This role partners closely with Network Engineering and Network Operations during new device, site, circuit, firewall, wireless, SD-WAN, voice, and platform deployments to ensure observability, inventory, alerting, logging, backup, documentation, and operational handoff are built into production readiness. The role also works directly with Network Operations and MSP partners to improve incident response, reduce alert noise, strengthen capacity and performance planning, and drive continuous service improvement. Why This Role Matters: Improves visibility into critical LAN, WAN, SD-WAN, wireless, firewall, internet, data center, cloud connectivity, and voice services.
Strengthens reliability and availability by detecting service risk earlier, improving alert quality, and reducing repeat incidents. Ensures new infrastructure deployments are fully monitored, properly inventoried, supportable, and operationally ready before handoff. Establishes credible service-level reporting so leaders, service owners, Engineering, and Operations can understand service health, risk, and improvement priorities.
Core Responsibilities: Own, administer, and continuously improve SolarWinds as a core Network Services observability platform, including node lifecycle, SNMP v2/v3 polling, custom properties, pollers, groups, dependencies, maps, alerts, reports, dashboards, and platform data quality. Develop and tune SolarWinds monitoring standards across NPM, NTA/NetFlow, NCM, IPAM/UDT, and related capabilities, including threshold design, alert logic, polling intervals, interface monitoring, capacity views, device classification, and escalation workflows. Use Syslog, NetFlow/sFlow/IPFIX, L4-L7 visibility, SNMP, device health metrics, interface counters, and other telemetry sources to identify availability, performance, capacity, and reliability risks.

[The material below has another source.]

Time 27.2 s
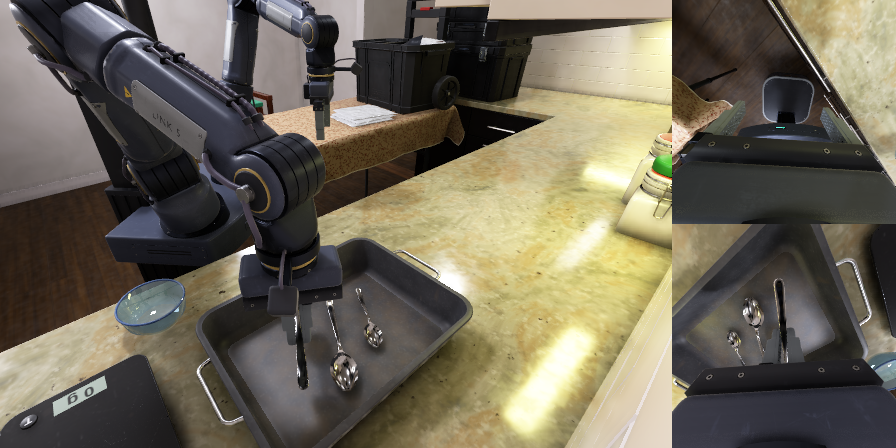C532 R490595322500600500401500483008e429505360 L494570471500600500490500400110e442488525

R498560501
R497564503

Partner with Network Engineering on new deployments to define monitoring acceptance criteria and confirm devices, circuits, interfaces, technologies, logs, backups, inventory fields, ownership, and runbooks are complete before production support begins. Partner with Network Operations to improve incident response, availability, and performance by identifying chronic alerts, unstable devices, circuit risk, latency, packet loss, jitter, saturation, CPU/memory issues, interface errors, and recurring service degradations. Build and maintain service health dashboards, scorecards, and defined service-level reporting for availability, utilization, saturation, packet loss, latency, jitter, device health, voice quality indicators, alert volumes, incident trends, and improvement actions.
Ensure all in-scope inventory is fully monitored, accurately classified, and aligned to asset, CMDB, site, service, ownership, lifecycle, and support-model data requirements. Improve onboarding and offboarding so new infrastructure is efficiently added to monitoring, logging, backup, discovery, inventory, dashboards, and support workflows, while retired assets are removed from monitoring, reporting, CMDB, and alerting cleanly. Support incident and major incident analysis with telemetry evidence, timelines, probable cause indicators, service impact context, and recommendations for monitoring, automation, runbook, Problem Management, or engineering improvements.

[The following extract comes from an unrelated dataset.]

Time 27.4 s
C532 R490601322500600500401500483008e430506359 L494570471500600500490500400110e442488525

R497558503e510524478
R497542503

Create practical automation, scripts, API integrations, data checks, and repeatable reports using Python, PowerShell, REST APIs, JSON, Ansible, SWQL/SQL, Bash, or similar tools to reduce manual work and improve operational accuracy. Drive continuous service improvement by converting incident trends, monitoring gaps, capacity forecasts, inventory exceptions, and operational feedback into measurable corrective actions, standards updates, and service-review materials. Required Experience and Technical Skills: 6+ years of experience in networking technologies and services and infrastructure observability, enterprise monitoring, or Network SRE roles supporting large distributed environments.

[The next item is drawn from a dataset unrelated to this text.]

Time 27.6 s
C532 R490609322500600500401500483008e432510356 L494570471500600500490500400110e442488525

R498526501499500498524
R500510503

Detailed hands-on SolarWinds expertise is required, including SolarWinds Platform/Orion administration, NPM, NTA/NetFlow, NCM, custom properties, Alert Manager, reporting, dashboards, maps, SNMP credential management, UnDP/custom pollers, dependency mapping, automated discovery, node lifecycle, and platform troubleshooting. Strong understanding of enterprise network services, including routing, switching, WAN, SD-WAN, wireless, firewalls, internet connectivity, data center connectivity, cloud connectivity, DNS/DHCP dependencies, and voice/network service dependencies. Strong knowledge of SNMP v2/v3, MIB/OID expertise, Syslog, NetFlow/sFlow/IPFIX, ICMP, TCP/IP, QoS, latency, jitter, packet loss, interface counters, device CPU/memory, interface utilization, and performance telemetry.
Experience supporting production readiness with Infrastructure Engineering, including monitoring standards, device onboarding, operational acceptance criteria, documentation, escalation paths, configuration backup, and support handoff. Practical scripting and automation capability with Python, PowerShell, REST APIs, JSON, Ansible, Bash, SWQL/SQL, or similar tools for reporting, discovery, reconciliation, integration, validation, and operational improvement. Working knowledge of ITSM practices and ServiceNow workflows, including Incident, Change, Problem, Event, Configuration, Service Request, Asset Management, and continuous service improvement.
Preferred Experience: Experience with Cisco Catalyst Center/DNAC, Cisco SD-WAN/vManage, firewall management platforms, Splunk, Grafana, ELK, ThousandEyes, Prometheus, Datadog, Open Telemetry, cloud monitoring platforms, or similar observability ecosystems. Experience with SolarWinds API/SWIS/SWQL, SQL reporting, alert enrichment, ServiceNow integration, CMDB reconciliation, discovery rules, and monitored-versus-deployed inventory validation. Experience supporting voice or collaboration observability, including VoIP, SIP, SBCs, RTP, QoS, call quality, MOS, jitter, packet loss, and carrier/provider escalation.
Experience in a global enterprise, shared-services, offshore delivery, or MSP-governed operating model; CCNP-level knowledge or equivalent practical experience is preferred. Leadership Attributes and Ways of Working: Self-starter with the drive to identify gaps, organize ambiguous work, engage the right teams, and move improvements forward without waiting for every task to be assigned. Operational leader who influences Infrastructure Engineering, Network Operations, MSPs, vendors, and service owners through data, credibility, ownership, and follow-through.
Continuous service improvement mindset focused on preventing repeat incidents, improving service health, reducing operational toil, and making support more predictable. Strong analytical judgment with the ability to separate noise from meaningful risk and convert complex telemetry into clear recommendations and improvement actions. High ownership and accountability for SolarWinds platform quality, monitoring coverage, alert accuracy, inventory integrity, onboarding/offboarding discipline, dashboard usefulness, and service-reporting credibility.
Collaborative communicator who works effectively across time zones, explains findings clearly, challenges assumptions constructively, and escalates with confidence. Measures of Success: Defined service-level reporting is established and used to communicate Network Services health, risk, trends, and improvement actions for Operations, Engineering, service owners, and leadership. All in-scope network inventory is fully monitored, accurately classified, and aligned to asset, CMDB, ownership, lifecycle, support, and service-reporting requirements.
Onboarding and offboarding processes are efficient, effective, repeatable, and governed so new assets are operationally ready and retired assets are cleanly removed from monitoring, alerting, reporting, and inventory systems. SolarWinds monitoring maturity improves through better platform quality, data accuracy, alert tuning, dashboard reliability, automated discovery, capacity views, and actionable reporting. Reliability, availability, and performance improve through earlier risk detection, reduced false positives, improved incident triage, stronger capacity forecasting, and measurable continuous service improvement.